His Decline and Fall.
Khán Báhádur Jamál was done for. He took to his bed. He would see nobody (except his nautch girls). He would eat nothing (except sweetmeats). No, no; he had done with life. But he had still about a lakh of rupees left, safely invested by the Mehtá. He withdrew this sum, and left it with a Bombay firm which promised 12 per cent, interest. In about six months the firm broke, and it was with immense difficulty Jamál could get back about 40,000. This, with a couple of bungalows, is all that is now left to Khán Báhádur Jamál Gotá. He now leads a retired life, away from his family, whom he has altogether discarded. But, indulgent father as he is, he has still "kept his son's saláms," he explains to friends—that is, once a year his sons go to salám him from a distance, in the faint hope of getting a hundred or two from the natural wretch. Vain, vain is the hope. The father is a thief and a traitor, developing a degree of selfishness which is absolutely fiendish. And still he is an ornament of mofussil society! He is ever on the alert to catch the eye of the public.

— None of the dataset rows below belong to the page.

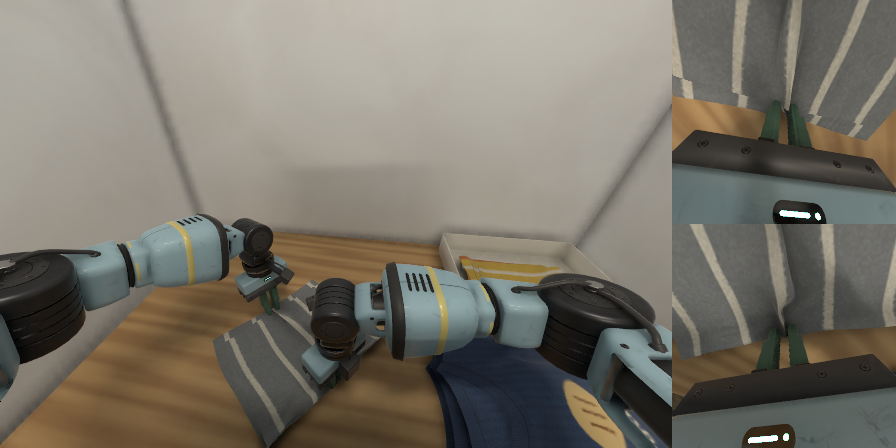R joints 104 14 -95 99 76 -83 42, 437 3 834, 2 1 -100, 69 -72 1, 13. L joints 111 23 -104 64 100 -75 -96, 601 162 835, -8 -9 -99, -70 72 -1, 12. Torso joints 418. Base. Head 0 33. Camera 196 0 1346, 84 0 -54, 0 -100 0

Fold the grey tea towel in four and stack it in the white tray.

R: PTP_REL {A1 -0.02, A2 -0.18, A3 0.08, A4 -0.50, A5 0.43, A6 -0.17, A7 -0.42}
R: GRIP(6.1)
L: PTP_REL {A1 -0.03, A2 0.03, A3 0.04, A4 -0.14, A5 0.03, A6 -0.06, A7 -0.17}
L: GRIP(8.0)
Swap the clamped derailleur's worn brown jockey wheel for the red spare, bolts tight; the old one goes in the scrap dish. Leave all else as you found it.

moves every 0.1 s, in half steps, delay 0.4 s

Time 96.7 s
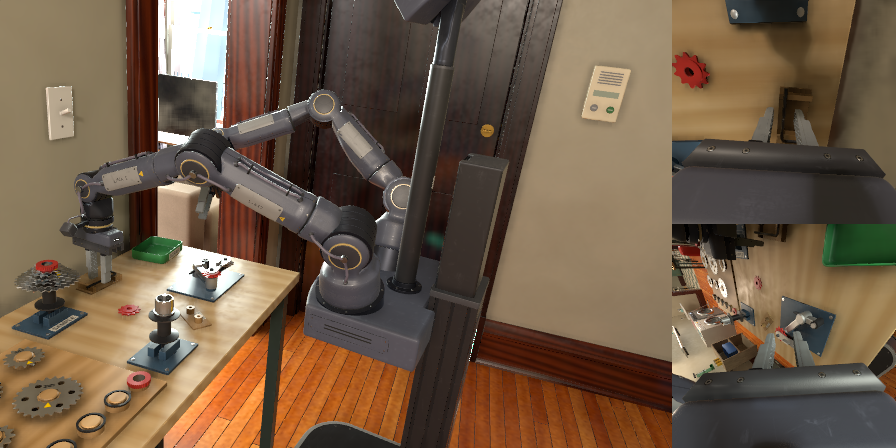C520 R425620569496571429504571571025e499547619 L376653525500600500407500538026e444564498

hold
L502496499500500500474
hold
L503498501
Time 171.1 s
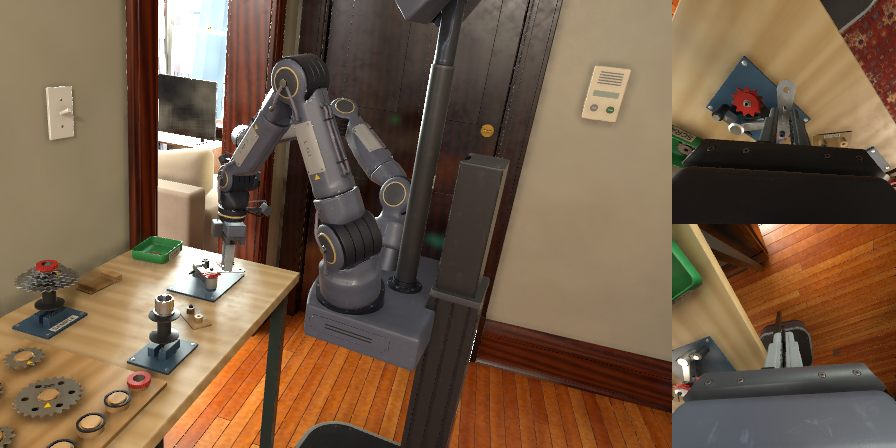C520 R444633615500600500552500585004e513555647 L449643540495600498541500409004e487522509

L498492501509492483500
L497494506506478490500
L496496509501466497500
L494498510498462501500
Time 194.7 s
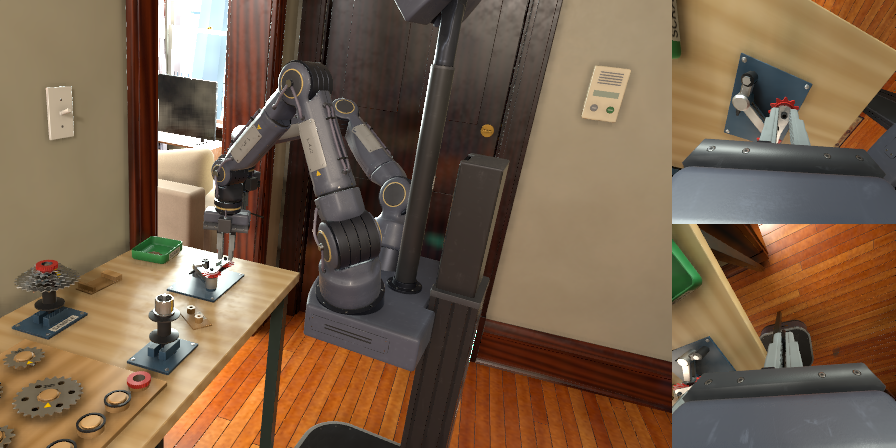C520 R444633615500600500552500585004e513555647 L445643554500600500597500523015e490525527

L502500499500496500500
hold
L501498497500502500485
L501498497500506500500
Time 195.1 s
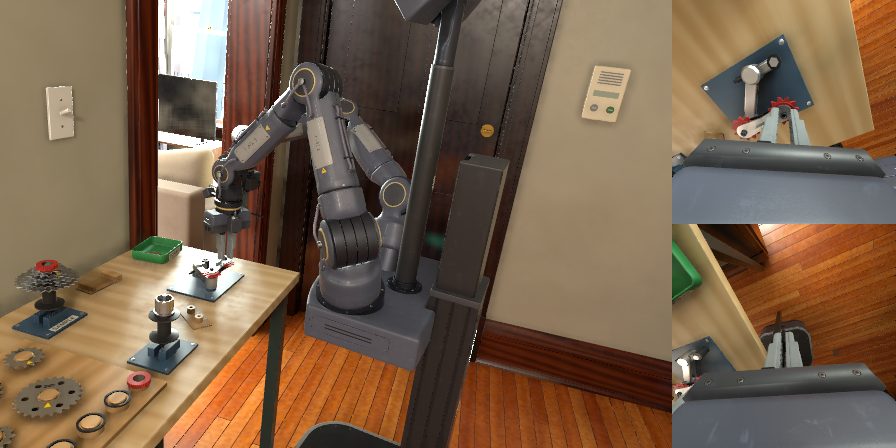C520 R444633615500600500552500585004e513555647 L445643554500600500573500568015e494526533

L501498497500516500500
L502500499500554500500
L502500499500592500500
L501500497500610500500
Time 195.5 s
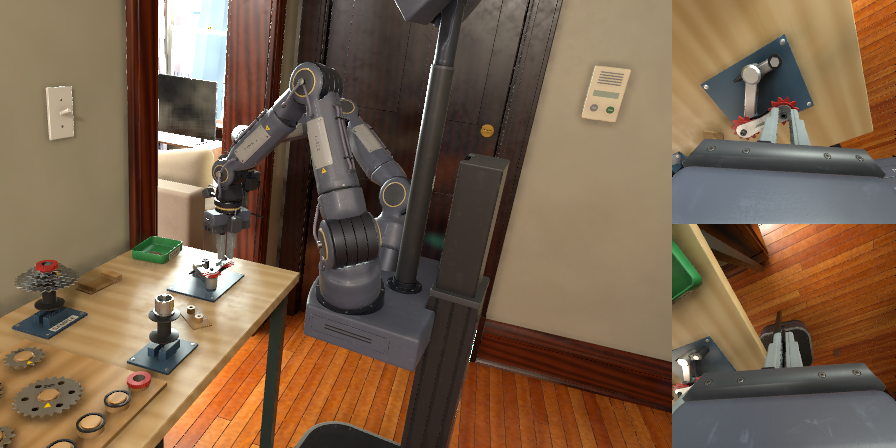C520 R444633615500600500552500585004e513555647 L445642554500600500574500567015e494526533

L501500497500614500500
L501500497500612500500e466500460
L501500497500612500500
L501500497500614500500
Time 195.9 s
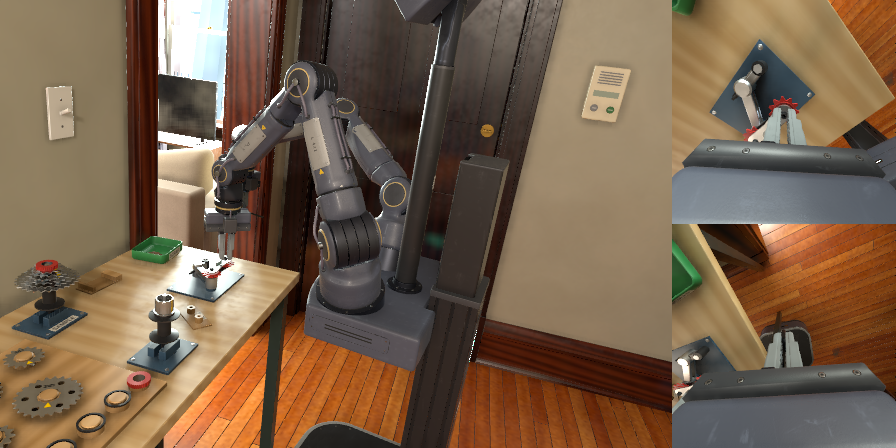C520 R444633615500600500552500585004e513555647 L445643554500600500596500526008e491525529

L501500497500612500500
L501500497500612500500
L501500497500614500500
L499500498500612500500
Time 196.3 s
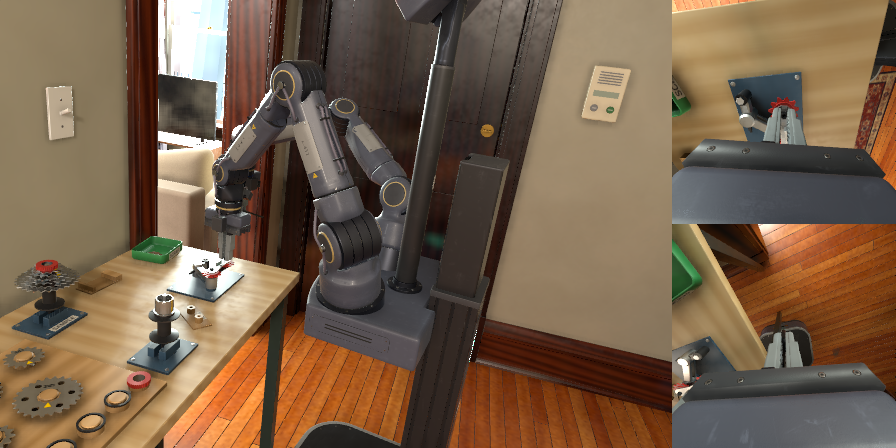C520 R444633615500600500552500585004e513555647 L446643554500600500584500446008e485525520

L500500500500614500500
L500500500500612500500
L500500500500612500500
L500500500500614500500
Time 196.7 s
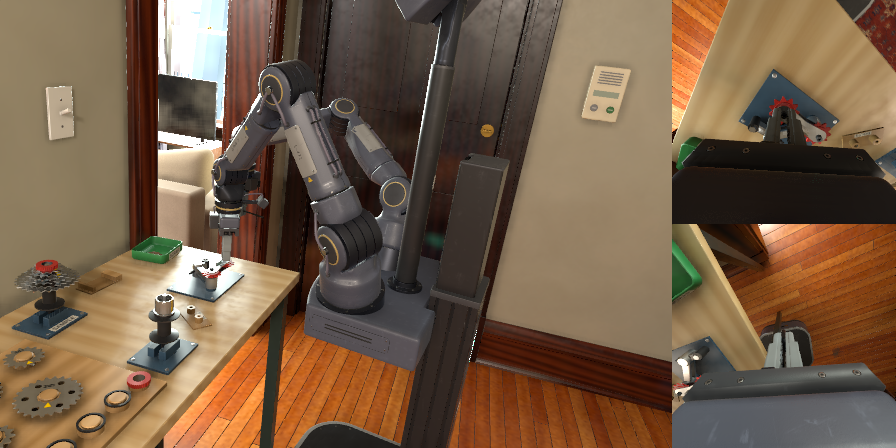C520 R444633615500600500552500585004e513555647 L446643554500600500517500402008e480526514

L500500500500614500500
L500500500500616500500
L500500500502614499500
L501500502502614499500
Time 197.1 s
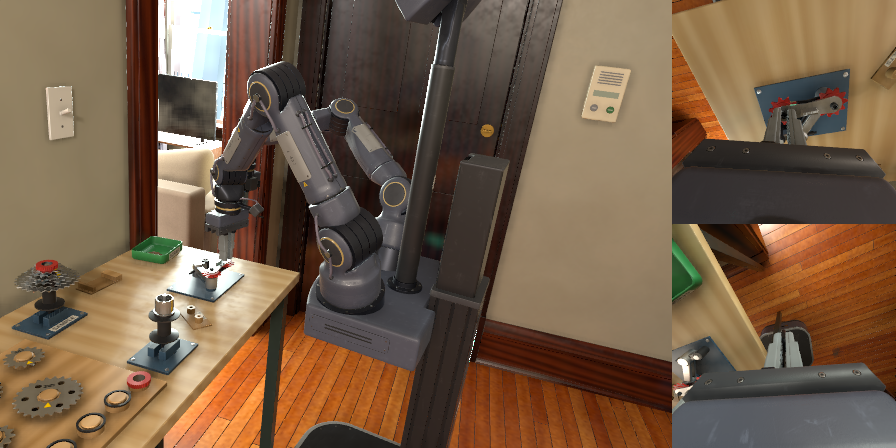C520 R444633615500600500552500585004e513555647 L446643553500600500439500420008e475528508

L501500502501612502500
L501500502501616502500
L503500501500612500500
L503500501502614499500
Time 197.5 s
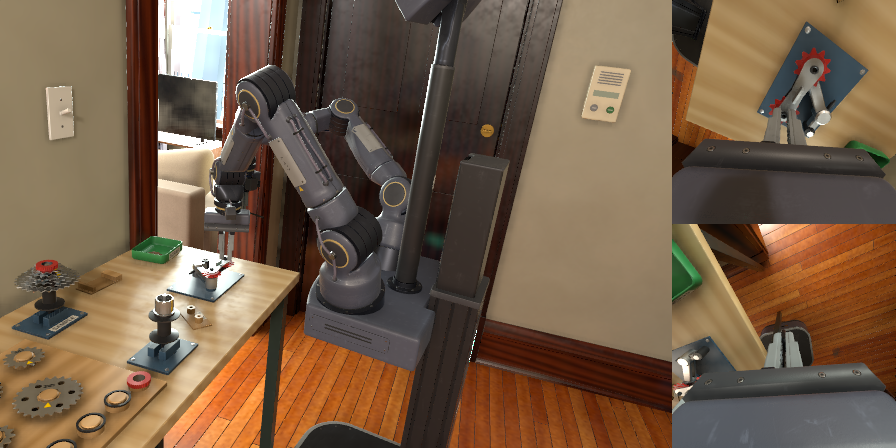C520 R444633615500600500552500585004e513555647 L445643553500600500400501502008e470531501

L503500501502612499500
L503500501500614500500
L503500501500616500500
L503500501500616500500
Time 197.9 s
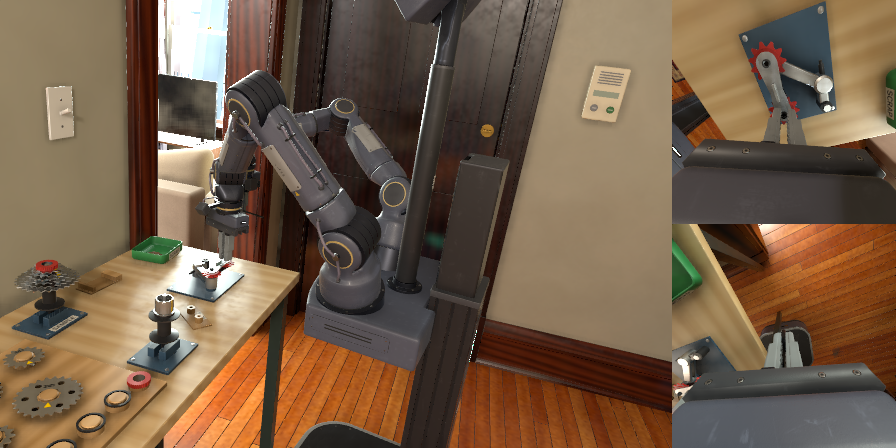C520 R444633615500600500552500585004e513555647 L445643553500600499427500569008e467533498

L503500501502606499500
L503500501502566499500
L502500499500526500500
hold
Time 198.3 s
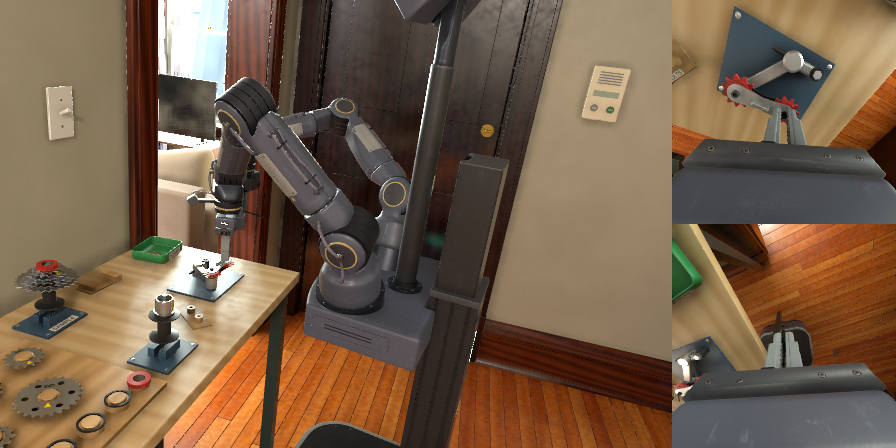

He presents a stable-house to the Anjuman,[7] and his charity is loudly praised. "Leaders of society" crowd at his dinners, call him a public benefactor, while at the same time they know that the imbecile, whose substance they are eating up like pariahs, has a family literally starving—the sons going about from office to office for work which they have not been taught to perform, the daughters eking out a precarious existence by sewing and stitching, and the wife, the "lady of the house," daughter of a true gentleman, is ending her days in sorrow and in suffering, aggravated by the cries of adults and infants of an ever-increasing family. And honest editors immortalise the virtues of Jamál Gotá, Esquire, Justice of the Peace, Khán Báhádur, "our great philanthropist," whom they know to have been an undutiful son, a wicked husband, an unnatural parent, a false friend, so worse than brutal in selfishness, that the veriest brute would have blushed for him had Jamál Gotá been assigned the place in creation which he so richly deserves.